Chapter three starts with the following introduction:
It is not death that the very old tell me they fear. It is what happens short of death - Losing their hearing, their memory, their best friends, their way of life. As [one protagonist] put it to me, "Old age is a continuous series of losses." Philip Roth put it more bitterly in his novel 'Everyman:' "Old age is not a battle. Old age is a massacre."
The chapter then goes on to tell stories that any one of us could tell our own versions of. He starts by talking about how the 87-year-old geriatrician Felix deals with old age. The story is mostly about the decline in Felix's wife Bella who loses her vision, experiences memory decline, and more. Felix dedicated himself to caring for Bella but ran into difficult challenges when she temporarily lost hearing and ultimately went into her final decent.  He also talks extensively about Alice, how despite going into a lovely assisted living center where she brought her own belonging and had more of an opportunity for companionship, lost the "light behind her eyes" when she left her own home. There are other stories as well...  As home care professionals, we should remind ourselves daily of the benefits of keeping people in their own communities. 
 
Two interesting side topics in the chapter are 1) the dangers of elderly drivers (where drivers over 85 pose a much higher risk than teenagers on the road) and 2) how nursing homes evolved from poor houses and then hospitals, but also how why nursing homes are the way they are.
 
In short, you learn that nursing homes were not designed for quality of life of the elderly and why.  As a related aside, you may enjoy Ankota's recently released ebook called Home Care 101 that tells a similar history more specific to home care.
 
As I said, we can all tell versions of this story. I lost both my dad and my mom's mom in their 70s and ahead of their times. My dad died of Pancreatic cancer, and Tracy's mom died of a glioblastoma. But Tracy's grandmother was very independent  and worked as a restaurant manager well into her 90s. Then she suddenly lost mobility and moved to a nursing home. That was a tough transition.
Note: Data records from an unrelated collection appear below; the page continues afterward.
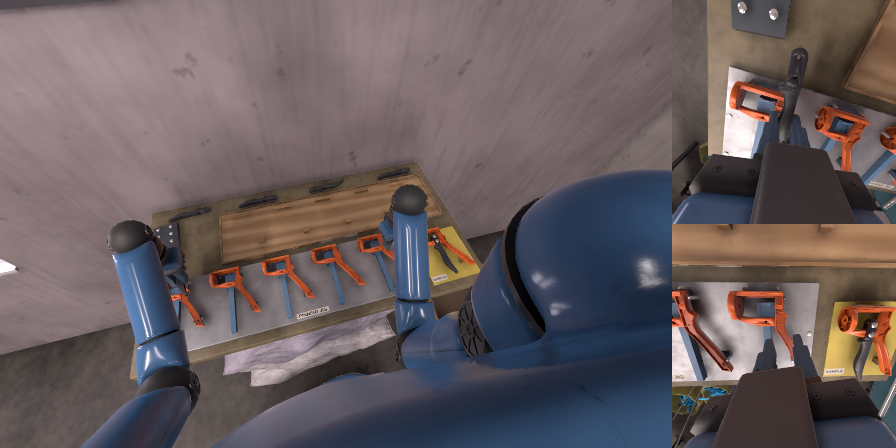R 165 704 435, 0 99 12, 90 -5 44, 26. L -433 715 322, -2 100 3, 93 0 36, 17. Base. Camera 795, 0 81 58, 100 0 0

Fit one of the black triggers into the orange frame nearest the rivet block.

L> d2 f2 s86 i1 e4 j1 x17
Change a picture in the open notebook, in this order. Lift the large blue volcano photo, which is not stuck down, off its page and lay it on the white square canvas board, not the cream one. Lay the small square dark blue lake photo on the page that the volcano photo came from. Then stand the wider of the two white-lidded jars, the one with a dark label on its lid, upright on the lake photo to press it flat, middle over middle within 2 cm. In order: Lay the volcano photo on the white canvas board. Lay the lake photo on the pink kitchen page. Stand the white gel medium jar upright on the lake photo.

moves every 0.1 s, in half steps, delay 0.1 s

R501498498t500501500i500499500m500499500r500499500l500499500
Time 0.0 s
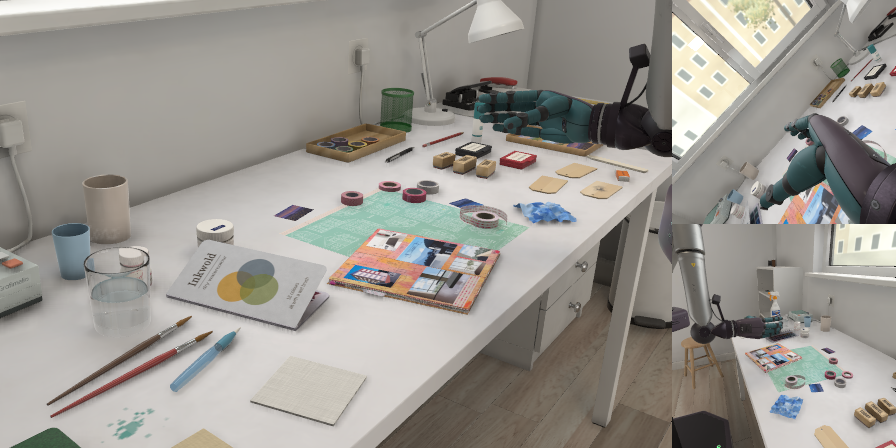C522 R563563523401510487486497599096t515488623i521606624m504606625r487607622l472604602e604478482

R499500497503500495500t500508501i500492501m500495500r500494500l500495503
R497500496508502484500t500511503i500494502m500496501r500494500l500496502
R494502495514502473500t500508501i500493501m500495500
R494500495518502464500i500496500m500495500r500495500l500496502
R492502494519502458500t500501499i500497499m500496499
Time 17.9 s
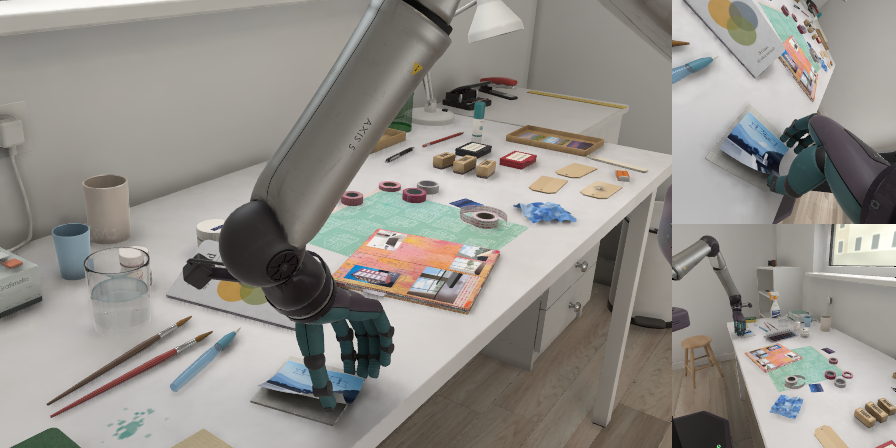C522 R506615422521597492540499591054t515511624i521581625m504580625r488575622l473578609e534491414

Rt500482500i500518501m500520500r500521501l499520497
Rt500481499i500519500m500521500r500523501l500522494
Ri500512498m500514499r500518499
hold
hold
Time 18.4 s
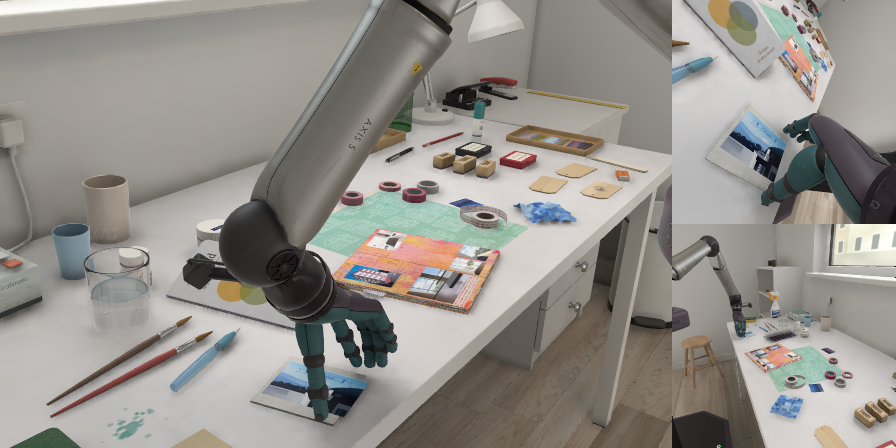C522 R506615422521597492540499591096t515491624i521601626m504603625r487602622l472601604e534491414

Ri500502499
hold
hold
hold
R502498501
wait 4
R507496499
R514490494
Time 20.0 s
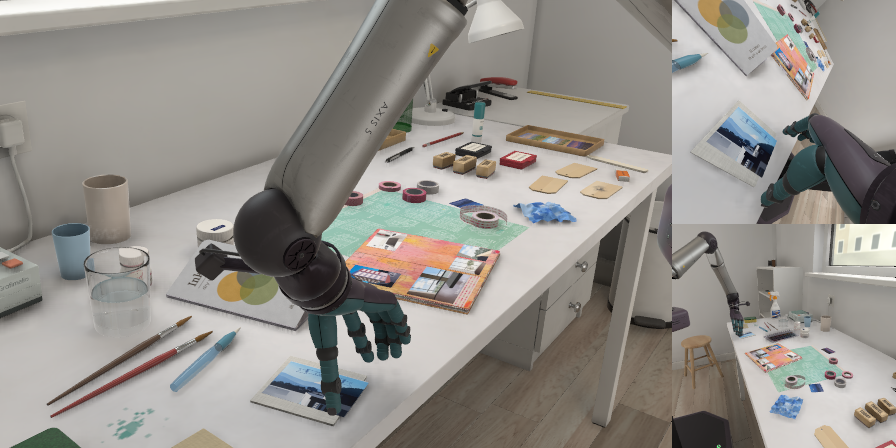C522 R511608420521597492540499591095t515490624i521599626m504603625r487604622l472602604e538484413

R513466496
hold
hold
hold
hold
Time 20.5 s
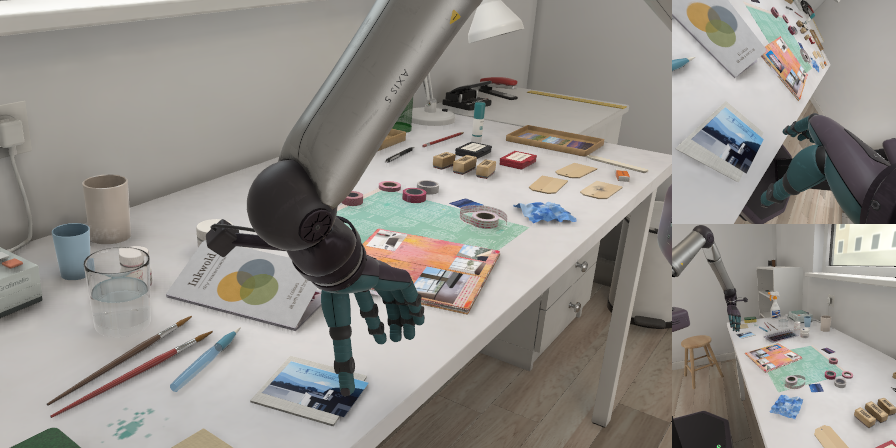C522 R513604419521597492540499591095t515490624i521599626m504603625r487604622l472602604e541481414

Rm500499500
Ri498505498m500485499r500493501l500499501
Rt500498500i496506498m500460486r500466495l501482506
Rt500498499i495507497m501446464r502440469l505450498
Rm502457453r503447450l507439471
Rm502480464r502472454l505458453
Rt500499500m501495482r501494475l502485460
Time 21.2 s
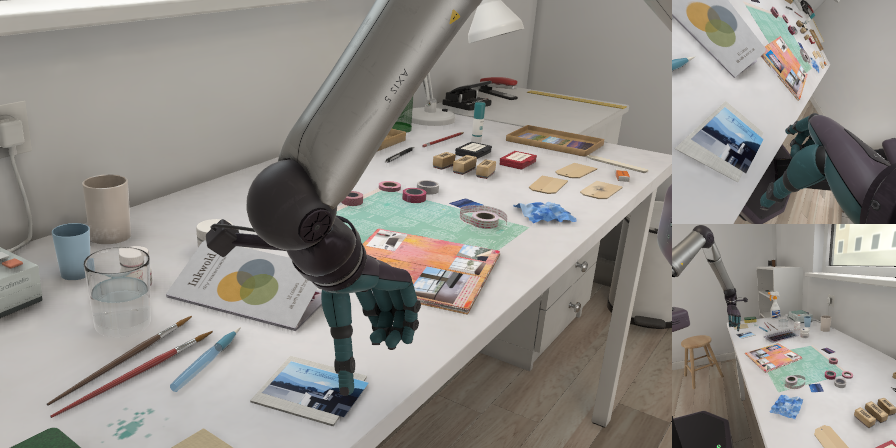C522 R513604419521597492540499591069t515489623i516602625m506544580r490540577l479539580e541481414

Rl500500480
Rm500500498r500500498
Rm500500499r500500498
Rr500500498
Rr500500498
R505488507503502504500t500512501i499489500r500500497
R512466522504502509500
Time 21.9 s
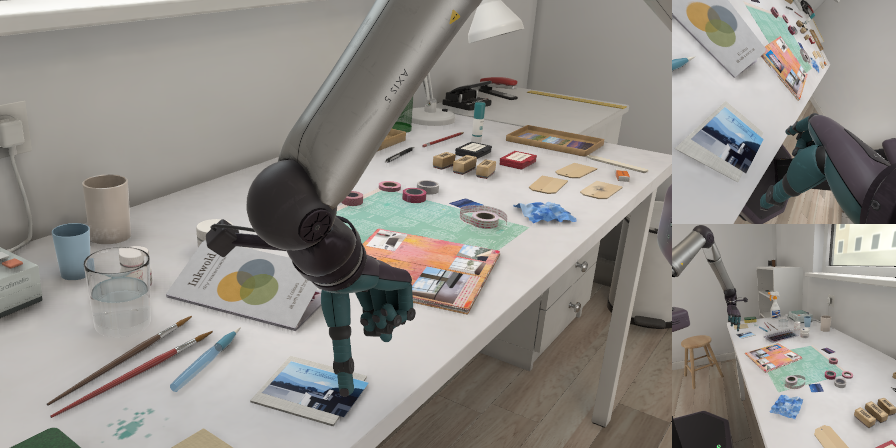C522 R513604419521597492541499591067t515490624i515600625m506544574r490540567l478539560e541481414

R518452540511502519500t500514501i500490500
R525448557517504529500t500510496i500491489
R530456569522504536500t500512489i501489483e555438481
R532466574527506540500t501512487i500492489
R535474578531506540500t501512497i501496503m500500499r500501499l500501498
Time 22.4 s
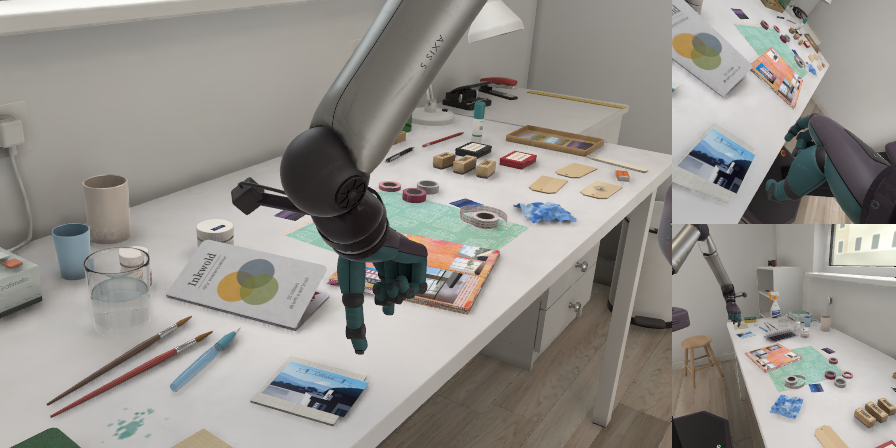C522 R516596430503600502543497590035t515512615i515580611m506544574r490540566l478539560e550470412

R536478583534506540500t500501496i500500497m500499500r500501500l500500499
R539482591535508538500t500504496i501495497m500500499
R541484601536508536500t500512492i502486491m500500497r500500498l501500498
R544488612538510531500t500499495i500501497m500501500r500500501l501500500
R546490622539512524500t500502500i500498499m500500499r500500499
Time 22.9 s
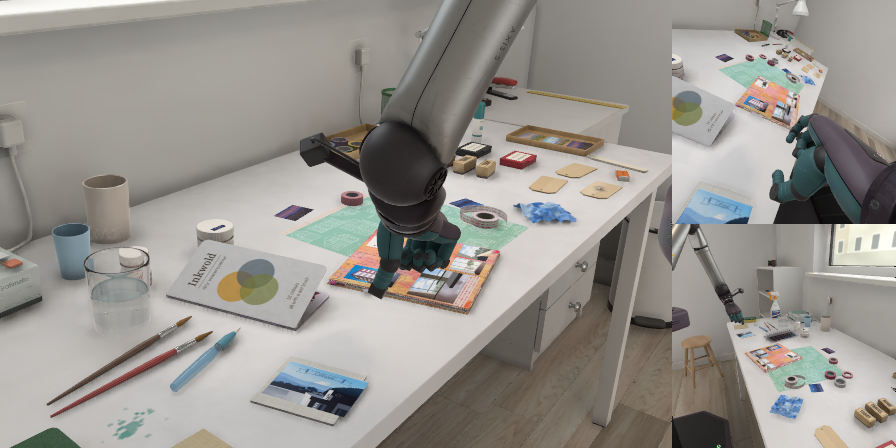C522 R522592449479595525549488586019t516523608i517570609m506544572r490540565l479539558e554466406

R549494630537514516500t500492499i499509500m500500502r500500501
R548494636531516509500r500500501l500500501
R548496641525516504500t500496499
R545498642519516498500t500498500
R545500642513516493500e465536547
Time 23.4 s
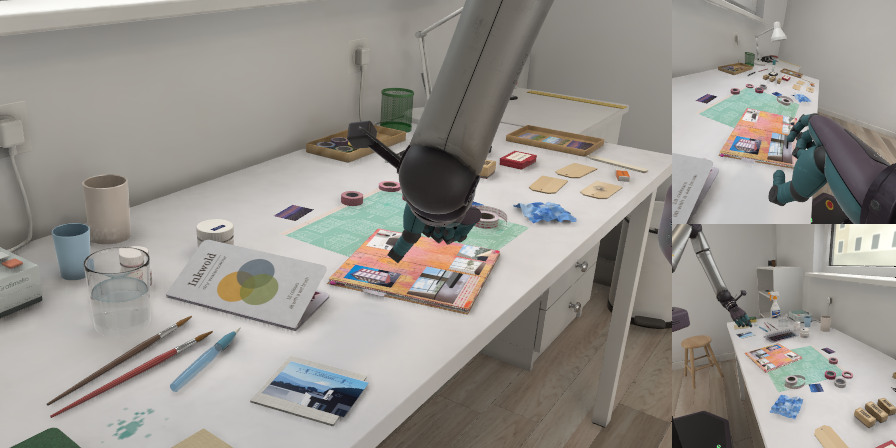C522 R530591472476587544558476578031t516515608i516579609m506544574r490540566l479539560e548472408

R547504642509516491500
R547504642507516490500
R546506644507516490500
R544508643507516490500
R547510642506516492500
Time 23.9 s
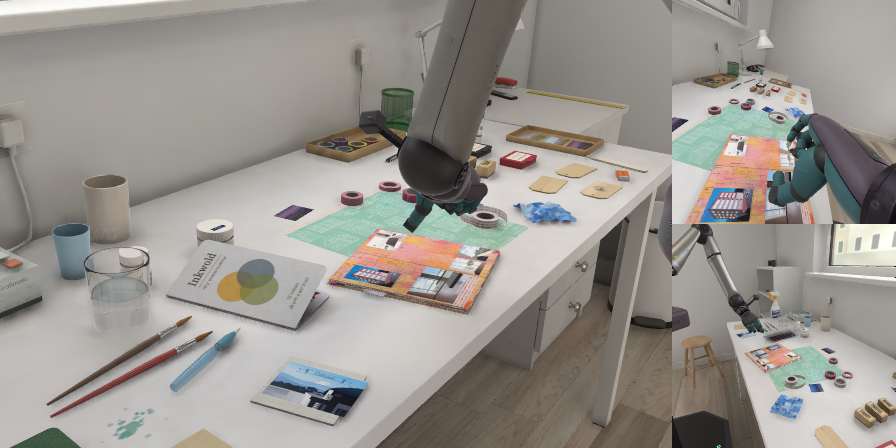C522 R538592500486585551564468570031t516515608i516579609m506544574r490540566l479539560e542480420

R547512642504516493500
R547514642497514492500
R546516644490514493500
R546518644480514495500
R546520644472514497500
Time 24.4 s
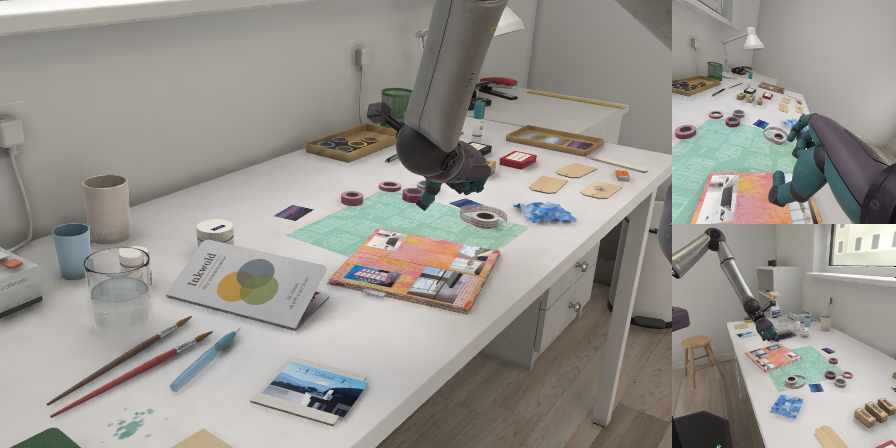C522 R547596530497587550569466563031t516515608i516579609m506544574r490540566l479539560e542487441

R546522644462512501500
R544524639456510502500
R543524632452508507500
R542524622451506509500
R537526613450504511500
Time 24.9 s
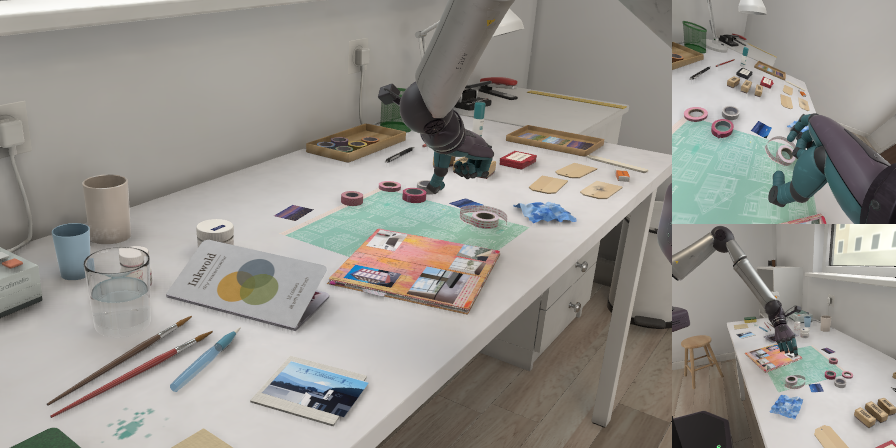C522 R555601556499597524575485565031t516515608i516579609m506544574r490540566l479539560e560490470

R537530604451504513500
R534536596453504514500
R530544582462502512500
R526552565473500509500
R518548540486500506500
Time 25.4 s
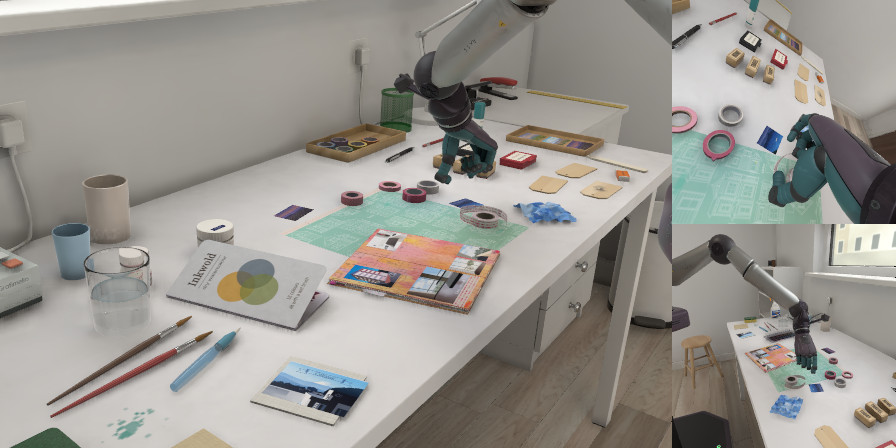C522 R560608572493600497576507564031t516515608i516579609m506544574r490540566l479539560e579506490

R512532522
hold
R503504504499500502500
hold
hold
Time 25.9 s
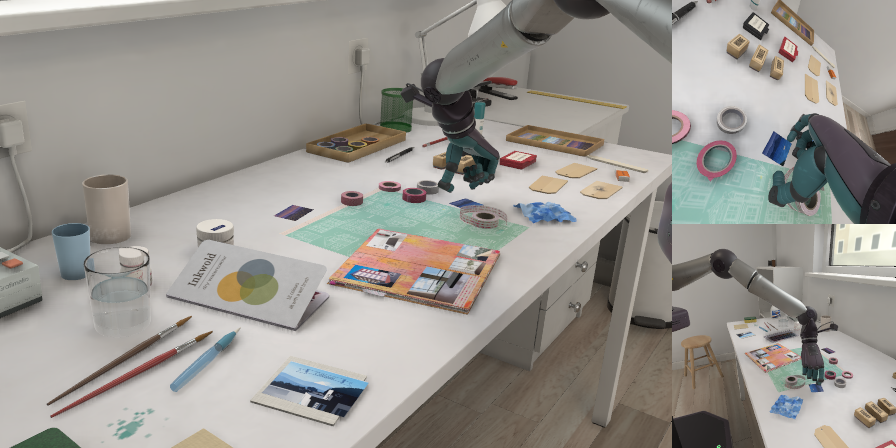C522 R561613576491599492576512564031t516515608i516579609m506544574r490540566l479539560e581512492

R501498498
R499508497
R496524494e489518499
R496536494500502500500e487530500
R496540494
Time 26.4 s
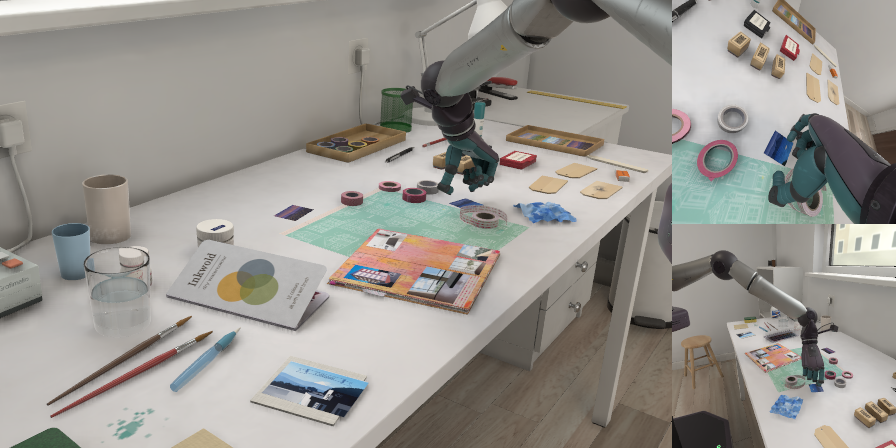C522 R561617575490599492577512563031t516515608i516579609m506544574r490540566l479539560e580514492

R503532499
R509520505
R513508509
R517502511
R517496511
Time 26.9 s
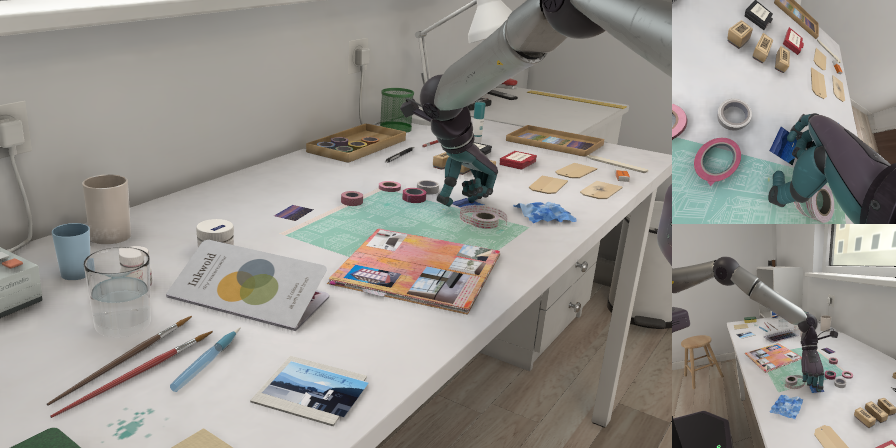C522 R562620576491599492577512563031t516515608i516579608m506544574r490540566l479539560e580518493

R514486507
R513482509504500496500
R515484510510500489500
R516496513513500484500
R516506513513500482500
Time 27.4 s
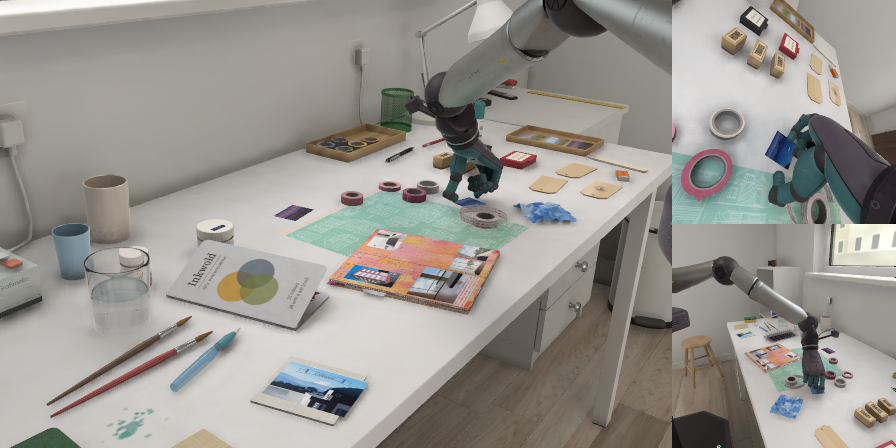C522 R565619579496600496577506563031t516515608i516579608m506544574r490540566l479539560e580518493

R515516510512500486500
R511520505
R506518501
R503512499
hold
On a brighter note, Tracy's dad is doing pretty well at 86, but just moved from his own home where he was incredibly lonely into a veterans home where he lives independently but has meals and activities (like golf and jazz night). 
 

Discussion Topics

Here are a few discussion topics inspired by chapter 3:
  • How can our caregivers recognize the loss of control and quality of life that our clients are experiencing and work to offset the impact of those losses?
  • One aspect of the nursing home experience that was described in the chapter was that in nursing homes, the prevailing services are related to health like maintaining weight, but the practices are also designed to put the residents on a regimen that they don't have much control over. In home care our task lists are mostly driven by Activities of Daily Living (ADLs). How would we design a home care agency if we were our clients?
 

And if you'd like to learn more about managing a Home Care business, please download Ankota's free e-Book by clicking the link below:

"Home Care 101" - Free eBook

Ankota provides software to improve the delivery of care outside the hospital, focusing on efficiency and care coordination. Ankota's primary focus is on Care Transitions for Readmission avoidance and on management of Private Duty non-medical home care. To learn more, please visit www.ankota.com or contact us.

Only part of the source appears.